Mexico comes clean on its water problem

The Mexican environment minister has admitted that the nation’s water problems are more serious than thought, with grave problems of desertification and pollution.


With less drinking water per capita than the desert nation of Egypt, 60% less than 50 years ago, 73% of its supply contaminated and a danger to public health and 93% of its rivers polluted, according to the government itself, Mexico has a grave water problem. “The problem is more serious than we thought. There is no place in this country, with the exception of maybe one or two cities, like Monterrey, where you can drink the water without worrying you’re going to get sick,” the environment minister, Victor Lichtinger, admitted in a radio interview.

Even President Vicente Fox has referred to Mexican rivers as “a lethal source of sickness” after “decades of having been overexploited, without planning, without sense”, and recently declared water as an issue of national security (see related story). Only 14% of the nation’s municipal and industrial wastewater is currently treated.
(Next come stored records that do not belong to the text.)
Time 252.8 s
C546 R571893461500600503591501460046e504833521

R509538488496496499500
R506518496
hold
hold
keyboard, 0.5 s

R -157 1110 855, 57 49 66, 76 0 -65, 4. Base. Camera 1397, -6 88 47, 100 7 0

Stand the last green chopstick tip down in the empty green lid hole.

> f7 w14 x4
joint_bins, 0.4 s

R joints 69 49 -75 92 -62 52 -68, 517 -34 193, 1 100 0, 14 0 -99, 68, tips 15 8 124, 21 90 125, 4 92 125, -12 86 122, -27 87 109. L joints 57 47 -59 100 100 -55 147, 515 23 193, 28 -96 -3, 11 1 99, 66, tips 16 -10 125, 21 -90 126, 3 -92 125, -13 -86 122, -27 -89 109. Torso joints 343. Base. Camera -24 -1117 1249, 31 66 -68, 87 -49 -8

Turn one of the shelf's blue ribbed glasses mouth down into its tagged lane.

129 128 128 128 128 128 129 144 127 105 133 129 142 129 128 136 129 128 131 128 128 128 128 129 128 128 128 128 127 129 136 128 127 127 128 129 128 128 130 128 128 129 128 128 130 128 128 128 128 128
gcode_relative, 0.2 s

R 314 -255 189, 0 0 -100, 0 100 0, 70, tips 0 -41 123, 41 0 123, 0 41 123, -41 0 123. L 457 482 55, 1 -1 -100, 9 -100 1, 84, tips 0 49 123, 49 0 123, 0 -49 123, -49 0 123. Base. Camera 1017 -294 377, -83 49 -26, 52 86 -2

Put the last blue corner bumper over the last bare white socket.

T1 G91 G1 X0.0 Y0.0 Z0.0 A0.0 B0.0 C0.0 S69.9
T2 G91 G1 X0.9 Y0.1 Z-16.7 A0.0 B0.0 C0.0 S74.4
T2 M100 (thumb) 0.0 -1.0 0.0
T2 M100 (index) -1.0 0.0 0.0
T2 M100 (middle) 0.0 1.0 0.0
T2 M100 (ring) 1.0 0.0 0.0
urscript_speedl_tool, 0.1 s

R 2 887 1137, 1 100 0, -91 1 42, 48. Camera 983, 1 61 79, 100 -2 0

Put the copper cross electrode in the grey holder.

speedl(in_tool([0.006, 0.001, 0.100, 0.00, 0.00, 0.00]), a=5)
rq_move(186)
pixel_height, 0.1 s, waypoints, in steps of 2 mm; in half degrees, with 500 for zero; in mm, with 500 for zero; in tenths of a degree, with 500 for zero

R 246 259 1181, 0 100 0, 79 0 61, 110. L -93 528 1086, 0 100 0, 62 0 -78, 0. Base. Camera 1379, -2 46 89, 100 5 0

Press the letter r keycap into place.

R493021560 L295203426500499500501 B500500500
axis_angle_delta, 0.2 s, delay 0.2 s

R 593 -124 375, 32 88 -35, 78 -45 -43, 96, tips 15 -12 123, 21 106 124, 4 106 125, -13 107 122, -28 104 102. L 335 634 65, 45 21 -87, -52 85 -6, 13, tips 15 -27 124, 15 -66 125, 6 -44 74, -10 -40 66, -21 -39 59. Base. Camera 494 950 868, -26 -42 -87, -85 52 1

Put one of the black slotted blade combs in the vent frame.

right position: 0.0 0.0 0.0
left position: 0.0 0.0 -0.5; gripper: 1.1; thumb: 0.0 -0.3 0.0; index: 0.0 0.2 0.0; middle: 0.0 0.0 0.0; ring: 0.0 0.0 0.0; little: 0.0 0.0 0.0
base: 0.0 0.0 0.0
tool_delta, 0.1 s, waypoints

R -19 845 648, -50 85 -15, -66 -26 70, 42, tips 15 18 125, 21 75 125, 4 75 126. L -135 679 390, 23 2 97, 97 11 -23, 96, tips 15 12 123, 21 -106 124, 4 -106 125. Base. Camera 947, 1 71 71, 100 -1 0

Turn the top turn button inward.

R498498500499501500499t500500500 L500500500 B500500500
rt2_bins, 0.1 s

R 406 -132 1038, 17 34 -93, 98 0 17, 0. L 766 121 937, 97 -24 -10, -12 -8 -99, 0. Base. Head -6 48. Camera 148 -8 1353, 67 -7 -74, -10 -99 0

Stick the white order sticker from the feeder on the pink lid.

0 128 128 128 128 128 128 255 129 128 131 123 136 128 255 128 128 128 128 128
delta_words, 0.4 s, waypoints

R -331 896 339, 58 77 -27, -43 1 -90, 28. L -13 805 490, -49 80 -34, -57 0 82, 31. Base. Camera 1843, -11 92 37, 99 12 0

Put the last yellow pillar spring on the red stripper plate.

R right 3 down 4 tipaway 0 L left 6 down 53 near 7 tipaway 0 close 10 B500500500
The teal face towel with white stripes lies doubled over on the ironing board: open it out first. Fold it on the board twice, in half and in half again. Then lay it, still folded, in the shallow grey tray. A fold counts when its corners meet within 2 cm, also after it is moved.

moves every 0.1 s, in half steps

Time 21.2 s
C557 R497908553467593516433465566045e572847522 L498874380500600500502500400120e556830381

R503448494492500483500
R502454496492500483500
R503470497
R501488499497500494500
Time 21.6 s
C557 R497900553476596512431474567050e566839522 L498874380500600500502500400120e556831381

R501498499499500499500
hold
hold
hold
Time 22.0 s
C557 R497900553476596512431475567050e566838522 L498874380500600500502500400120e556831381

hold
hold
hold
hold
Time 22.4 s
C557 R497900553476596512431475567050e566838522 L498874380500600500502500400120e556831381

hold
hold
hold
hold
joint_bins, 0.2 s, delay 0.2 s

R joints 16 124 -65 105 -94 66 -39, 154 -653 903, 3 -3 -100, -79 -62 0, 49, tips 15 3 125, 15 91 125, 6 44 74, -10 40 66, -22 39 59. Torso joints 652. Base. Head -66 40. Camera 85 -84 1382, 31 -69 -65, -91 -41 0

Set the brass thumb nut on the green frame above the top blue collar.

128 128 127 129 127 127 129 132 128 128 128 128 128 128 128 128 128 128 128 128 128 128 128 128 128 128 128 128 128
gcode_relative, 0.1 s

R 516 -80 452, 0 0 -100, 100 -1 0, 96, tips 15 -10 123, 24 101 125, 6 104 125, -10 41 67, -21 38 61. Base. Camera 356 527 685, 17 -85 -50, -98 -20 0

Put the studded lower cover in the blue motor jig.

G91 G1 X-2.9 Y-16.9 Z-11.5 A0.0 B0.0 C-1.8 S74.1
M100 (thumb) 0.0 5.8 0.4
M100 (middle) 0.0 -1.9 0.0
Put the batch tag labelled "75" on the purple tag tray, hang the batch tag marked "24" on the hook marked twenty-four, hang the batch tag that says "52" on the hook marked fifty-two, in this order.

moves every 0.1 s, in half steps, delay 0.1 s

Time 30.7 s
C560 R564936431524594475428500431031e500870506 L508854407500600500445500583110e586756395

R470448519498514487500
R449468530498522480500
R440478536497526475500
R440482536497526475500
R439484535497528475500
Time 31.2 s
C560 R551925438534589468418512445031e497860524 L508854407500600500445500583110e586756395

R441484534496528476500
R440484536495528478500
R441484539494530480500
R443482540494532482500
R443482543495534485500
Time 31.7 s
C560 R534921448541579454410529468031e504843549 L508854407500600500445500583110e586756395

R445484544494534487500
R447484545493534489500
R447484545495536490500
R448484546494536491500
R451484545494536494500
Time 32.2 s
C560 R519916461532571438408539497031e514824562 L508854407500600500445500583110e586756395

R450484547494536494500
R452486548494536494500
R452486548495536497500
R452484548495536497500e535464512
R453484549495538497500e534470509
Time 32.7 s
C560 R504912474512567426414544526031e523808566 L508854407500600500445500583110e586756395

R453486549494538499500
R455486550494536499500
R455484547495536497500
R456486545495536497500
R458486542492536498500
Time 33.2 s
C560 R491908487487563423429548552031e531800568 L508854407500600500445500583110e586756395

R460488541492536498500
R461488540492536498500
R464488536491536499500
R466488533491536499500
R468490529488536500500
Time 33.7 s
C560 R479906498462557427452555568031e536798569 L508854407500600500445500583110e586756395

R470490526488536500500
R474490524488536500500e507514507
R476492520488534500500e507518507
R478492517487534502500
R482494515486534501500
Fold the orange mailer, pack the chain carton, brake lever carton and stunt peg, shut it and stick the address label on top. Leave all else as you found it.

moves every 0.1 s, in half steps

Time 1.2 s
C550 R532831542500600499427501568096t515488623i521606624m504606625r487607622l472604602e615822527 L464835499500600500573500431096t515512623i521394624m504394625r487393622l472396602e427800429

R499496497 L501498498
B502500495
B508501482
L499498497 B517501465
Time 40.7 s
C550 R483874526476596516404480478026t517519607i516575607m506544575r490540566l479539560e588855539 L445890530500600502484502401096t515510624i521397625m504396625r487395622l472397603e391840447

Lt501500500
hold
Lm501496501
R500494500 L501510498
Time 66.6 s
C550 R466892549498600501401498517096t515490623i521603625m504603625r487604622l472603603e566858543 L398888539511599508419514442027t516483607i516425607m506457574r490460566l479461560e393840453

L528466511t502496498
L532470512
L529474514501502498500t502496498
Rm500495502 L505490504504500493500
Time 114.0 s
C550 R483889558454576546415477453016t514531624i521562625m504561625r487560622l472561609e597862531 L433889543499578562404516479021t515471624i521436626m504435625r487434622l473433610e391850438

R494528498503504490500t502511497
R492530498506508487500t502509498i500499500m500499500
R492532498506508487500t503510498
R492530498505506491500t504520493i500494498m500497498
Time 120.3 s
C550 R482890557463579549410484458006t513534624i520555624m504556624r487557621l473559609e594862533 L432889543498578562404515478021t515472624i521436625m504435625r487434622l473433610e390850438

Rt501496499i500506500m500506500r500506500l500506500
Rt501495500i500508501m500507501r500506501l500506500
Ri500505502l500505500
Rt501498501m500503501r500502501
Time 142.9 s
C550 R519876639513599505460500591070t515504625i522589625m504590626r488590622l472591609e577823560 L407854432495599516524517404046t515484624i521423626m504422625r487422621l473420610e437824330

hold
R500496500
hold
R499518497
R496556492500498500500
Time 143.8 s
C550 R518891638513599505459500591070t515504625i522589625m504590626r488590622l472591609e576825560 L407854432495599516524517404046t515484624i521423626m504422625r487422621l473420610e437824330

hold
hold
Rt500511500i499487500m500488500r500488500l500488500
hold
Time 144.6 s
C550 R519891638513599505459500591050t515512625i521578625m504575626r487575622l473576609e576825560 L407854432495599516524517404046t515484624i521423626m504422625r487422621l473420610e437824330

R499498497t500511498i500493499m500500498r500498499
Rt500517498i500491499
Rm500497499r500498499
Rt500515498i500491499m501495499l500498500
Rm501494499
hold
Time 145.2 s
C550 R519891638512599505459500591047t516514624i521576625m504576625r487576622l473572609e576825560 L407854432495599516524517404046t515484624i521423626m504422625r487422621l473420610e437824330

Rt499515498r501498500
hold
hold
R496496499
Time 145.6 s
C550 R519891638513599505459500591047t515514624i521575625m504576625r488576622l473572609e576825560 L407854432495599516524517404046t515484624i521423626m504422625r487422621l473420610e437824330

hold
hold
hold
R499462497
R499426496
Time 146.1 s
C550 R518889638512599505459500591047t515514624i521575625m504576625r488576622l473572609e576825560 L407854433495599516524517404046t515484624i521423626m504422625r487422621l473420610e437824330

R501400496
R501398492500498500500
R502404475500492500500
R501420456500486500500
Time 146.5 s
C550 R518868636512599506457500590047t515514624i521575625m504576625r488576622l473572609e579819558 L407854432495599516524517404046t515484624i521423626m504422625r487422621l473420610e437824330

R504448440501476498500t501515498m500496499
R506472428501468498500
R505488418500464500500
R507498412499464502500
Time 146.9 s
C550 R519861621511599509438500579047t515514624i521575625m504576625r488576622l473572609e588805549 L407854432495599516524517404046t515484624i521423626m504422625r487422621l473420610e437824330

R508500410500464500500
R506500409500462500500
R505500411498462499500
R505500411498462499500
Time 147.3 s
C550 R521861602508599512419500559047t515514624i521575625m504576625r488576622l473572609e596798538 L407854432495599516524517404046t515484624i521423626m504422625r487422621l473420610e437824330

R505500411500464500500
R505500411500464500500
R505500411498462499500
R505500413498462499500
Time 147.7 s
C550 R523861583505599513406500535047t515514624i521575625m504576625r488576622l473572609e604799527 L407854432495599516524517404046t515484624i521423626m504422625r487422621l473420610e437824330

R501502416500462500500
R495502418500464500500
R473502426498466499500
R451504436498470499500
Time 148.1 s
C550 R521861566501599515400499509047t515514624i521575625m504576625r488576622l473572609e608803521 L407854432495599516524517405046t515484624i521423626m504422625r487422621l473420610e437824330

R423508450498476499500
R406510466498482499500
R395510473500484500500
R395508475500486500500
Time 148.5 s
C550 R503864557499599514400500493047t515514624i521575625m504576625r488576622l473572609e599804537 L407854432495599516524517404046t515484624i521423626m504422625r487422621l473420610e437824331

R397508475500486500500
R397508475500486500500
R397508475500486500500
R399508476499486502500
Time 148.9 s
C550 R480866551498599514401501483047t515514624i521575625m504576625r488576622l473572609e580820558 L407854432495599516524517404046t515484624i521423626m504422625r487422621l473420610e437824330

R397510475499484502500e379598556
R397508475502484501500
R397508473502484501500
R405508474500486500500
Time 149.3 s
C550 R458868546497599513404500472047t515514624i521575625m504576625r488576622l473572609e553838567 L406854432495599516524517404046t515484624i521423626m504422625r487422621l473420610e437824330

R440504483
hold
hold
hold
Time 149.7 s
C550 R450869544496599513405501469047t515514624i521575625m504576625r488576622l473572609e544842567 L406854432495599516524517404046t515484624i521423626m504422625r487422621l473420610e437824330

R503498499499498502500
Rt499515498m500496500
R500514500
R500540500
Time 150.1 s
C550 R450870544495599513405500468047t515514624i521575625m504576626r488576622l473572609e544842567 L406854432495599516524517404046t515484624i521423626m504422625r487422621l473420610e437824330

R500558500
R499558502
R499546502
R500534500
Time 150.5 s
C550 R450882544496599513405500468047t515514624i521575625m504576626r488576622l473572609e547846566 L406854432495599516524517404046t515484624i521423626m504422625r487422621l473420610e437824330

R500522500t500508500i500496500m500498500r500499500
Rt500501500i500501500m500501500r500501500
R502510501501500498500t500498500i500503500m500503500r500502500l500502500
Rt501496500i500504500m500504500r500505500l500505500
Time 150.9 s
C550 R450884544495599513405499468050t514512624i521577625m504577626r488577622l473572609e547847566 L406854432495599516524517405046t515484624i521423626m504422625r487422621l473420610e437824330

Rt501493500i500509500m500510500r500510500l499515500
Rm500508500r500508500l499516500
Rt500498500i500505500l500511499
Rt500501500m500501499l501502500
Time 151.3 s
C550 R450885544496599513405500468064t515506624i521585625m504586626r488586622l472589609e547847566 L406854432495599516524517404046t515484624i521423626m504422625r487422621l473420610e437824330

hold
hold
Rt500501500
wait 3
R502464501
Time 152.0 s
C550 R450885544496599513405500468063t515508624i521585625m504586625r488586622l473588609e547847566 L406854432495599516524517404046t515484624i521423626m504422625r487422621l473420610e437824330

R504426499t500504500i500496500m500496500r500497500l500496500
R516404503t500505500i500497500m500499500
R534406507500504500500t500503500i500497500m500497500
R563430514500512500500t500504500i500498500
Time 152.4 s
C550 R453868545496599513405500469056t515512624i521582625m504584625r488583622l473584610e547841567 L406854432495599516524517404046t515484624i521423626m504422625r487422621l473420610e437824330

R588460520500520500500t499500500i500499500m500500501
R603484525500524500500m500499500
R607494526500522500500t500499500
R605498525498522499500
The national water commission says that at least $30 billion must be invested in the next decade to halt the contamination and to treat enough water to keep pace with people’s needs. However, Mexico does not even currently have sufficient funding for its present water-treatment facilities. In Chiapas state, for example, none of 13 treatment plants are working. In the world’s most populous metropolis, Mexico City, some of the aqueducts date back to Aztec times, up to half of the water supply is lost to leaks and, due to the depletion of its underground aquifer, major city landmarks are sinking and bending.

Lichtinger says that one of the most serious water issues to be dealt with is the waste of at least 35% of the nation’s water supply by agriculture and mining, the biggest consumers nationally. The minister said that the government is to end free water supplies to these industries, which account for at least 1% of the entire national budget, encouraging them to use water more economically. “The water situation is so serious due to bad policies, whereby the rich are subsidised, whilst the poorest have no drinking water, due to a lack of money,” the minister said, adding that some 12 million people, one in every eight Mexicans, are without drinkable water, and pay up to 12 times more for some form of supply.

Under the new plan to be introduced in Congress, industries will also be forced to pay for water according to its supply, for example those in the parched north will pay far more than those in the tropical south.